To update skiml-cluster to the most recent version, run:

pip install --user --upgrade skiml-cluster

Troubleshooting

Q: I get this error:

ValueError in file /home/boas/mambaforge/lib/python3.10/site-packages/skiml_cluster/workflow/Snakefile, line 16:
No VCF files found in input directory.

A: skiml-cluster looks for files ending in .vcf in the input folder. If zero files can be found with this exact extension, the pipeline will not run. Please make sure there are valid VCF files (preferably from apollo-mapping) in the input folder with the extension .vcf.

Q: I get this error:

ValueError in file /home/boas/mambaforge/lib/python3.10/site-packages/skiml_cluster/workflow/Snakefile, line 11:
Input directory does not exist.

A: The input directory cannot be found. Please make sure there are no typos in the skiml-cluster command.

Methodology

skiml-cluster does a couple of things, which is managed by Snakemake.

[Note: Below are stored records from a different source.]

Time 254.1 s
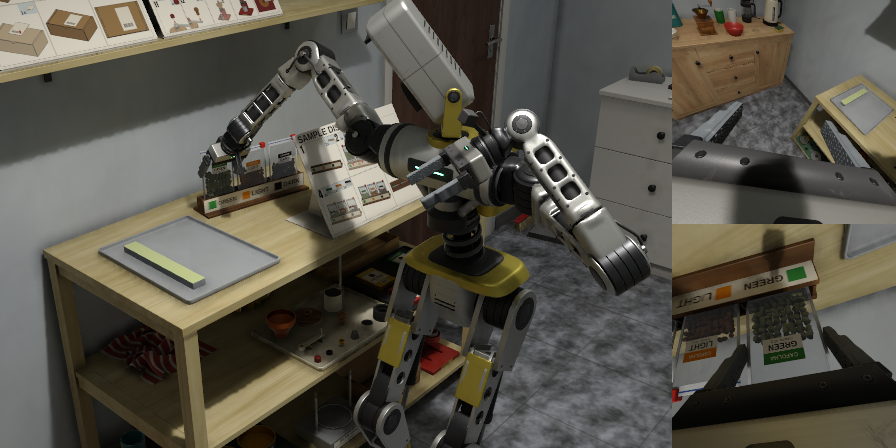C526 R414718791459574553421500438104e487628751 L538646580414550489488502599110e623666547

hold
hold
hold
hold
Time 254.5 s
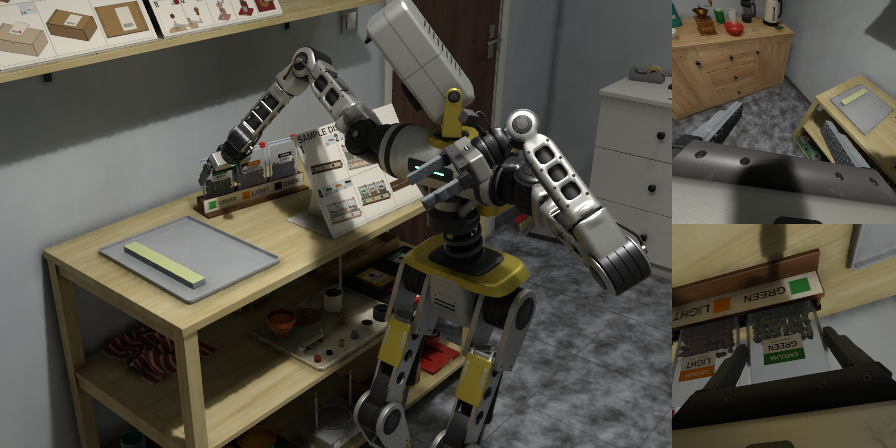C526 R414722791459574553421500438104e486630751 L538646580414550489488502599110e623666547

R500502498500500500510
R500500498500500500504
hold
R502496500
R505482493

  1. SNP VCF files are compressed and indexed (required for other analyses).
  2. All indexed VCF files are merged into a multi-sample VCF.
  3. A UPGMA tree is generated from the multi-sample VCF using vcfkit.
  4. A Fasta pseudo-alignment is generated from the multi-sample VCF using vcfkit.
  5. SNP distances are calculated from the pseudo-alignment using snp-dists.

A command line interface of the Snakemake pipeline has been generated using snk.

License

skiml-cluster is distributed under the terms of the MIT license.